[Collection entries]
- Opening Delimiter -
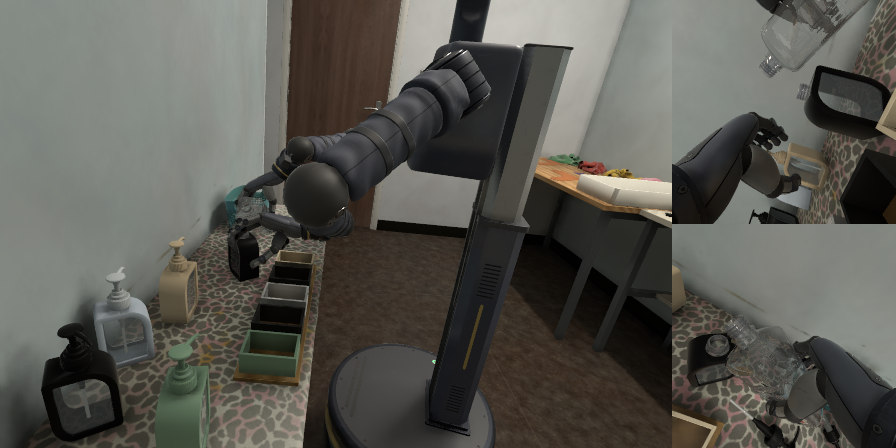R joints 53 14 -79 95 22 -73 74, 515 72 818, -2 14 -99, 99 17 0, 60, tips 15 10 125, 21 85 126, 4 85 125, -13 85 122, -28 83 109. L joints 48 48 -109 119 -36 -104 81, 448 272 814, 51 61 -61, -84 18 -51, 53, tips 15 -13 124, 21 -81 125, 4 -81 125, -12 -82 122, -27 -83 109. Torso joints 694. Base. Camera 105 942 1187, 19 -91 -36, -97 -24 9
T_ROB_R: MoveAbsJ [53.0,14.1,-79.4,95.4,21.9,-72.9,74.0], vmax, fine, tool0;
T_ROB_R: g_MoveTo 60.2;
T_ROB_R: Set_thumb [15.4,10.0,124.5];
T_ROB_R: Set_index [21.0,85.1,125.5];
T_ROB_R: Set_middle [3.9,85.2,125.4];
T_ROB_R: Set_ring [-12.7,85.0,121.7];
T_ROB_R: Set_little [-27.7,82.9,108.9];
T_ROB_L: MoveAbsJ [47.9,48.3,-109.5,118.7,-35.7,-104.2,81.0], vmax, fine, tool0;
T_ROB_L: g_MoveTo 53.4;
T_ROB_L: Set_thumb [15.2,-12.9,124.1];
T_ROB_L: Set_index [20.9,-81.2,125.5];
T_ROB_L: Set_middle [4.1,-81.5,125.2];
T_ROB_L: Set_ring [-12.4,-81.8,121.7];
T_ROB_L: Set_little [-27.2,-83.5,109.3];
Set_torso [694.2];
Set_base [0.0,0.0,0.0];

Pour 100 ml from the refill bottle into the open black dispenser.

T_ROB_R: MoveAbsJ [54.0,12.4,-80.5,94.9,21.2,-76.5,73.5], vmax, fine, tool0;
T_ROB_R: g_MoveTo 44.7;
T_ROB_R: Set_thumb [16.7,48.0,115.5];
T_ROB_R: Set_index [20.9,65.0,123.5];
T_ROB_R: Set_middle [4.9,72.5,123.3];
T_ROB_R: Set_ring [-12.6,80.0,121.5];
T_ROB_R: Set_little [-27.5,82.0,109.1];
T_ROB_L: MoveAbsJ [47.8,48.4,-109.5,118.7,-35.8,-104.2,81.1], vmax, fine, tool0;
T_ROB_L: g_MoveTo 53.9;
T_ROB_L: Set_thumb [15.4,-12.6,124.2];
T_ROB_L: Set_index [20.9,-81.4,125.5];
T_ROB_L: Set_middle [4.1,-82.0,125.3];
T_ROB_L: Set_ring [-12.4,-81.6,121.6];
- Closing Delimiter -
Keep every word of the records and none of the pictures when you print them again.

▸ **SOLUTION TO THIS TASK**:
R joints 53 14 -79 95 22 -73 74, 515 72 818, -2 14 -99, 99 17 0, 60, tips 15 10 125, 21 85 126, 4 85 125, -13 85 122, -28 83 109. L joints 48 48 -109 119 -36 -104 81, 448 272 814, 51 61 -61, -84 18 -51, 53, tips 15 -13 124, 21 -81 125, 4 -81 125, -12 -82 122, -27 -83 109. Torso joints 694. Base. Camera 105 942 1187, 19 -91 -36, -97 -24 9
T_ROB_R: MoveAbsJ [53.0,14.1,-79.4,95.4,21.9,-72.9,74.0], vmax, fine, tool0;
T_ROB_R: g_MoveTo 60.2;
T_ROB_R: Set_thumb [15.4,10.0,124.5];
T_ROB_R: Set_index [21.0,85.1,125.5];
T_ROB_R: Set_middle [3.9,85.2,125.4];
T_ROB_R: Set_ring [-12.7,85.0,121.7];
T_ROB_R: Set_little [-27.7,82.9,108.9];
T_ROB_L: MoveAbsJ [47.9,48.3,-109.5,118.7,-35.7,-104.2,81.0], vmax, fine, tool0;
T_ROB_L: g_MoveTo 53.4;
T_ROB_L: Set_thumb [15.2,-12.9,124.1];
T_ROB_L: Set_index [20.9,-81.2,125.5];
T_ROB_L: Set_middle [4.1,-81.5,125.2];
T_ROB_L: Set_ring [-12.4,-81.8,121.7];
T_ROB_L: Set_little [-27.2,-83.5,109.3];
Set_torso [694.2];
Set_base [0.0,0.0,0.0];

Pour 100 ml from the refill bottle into the open black dispenser.

T_ROB_R: MoveAbsJ [54.0,12.4,-80.5,94.9,21.2,-76.5,73.5], vmax, fine, tool0;
T_ROB_R: g_MoveTo 44.7;
T_ROB_R: Set_thumb [16.7,48.0,115.5];
T_ROB_R: Set_index [20.9,65.0,123.5];
T_ROB_R: Set_middle [4.9,72.5,123.3];
T_ROB_R: Set_ring [-12.6,80.0,121.5];
T_ROB_R: Set_little [-27.5,82.0,109.1];
T_ROB_L: MoveAbsJ [47.8,48.4,-109.5,118.7,-35.8,-104.2,81.1], vmax, fine, tool0;
T_ROB_L: g_MoveTo 53.9;
T_ROB_L: Set_thumb [15.4,-12.6,124.2];
T_ROB_L: Set_index [20.9,-81.4,125.5];
T_ROB_L: Set_middle [4.1,-82.0,125.3];
T_ROB_L: Set_ring [-12.4,-81.6,121.6];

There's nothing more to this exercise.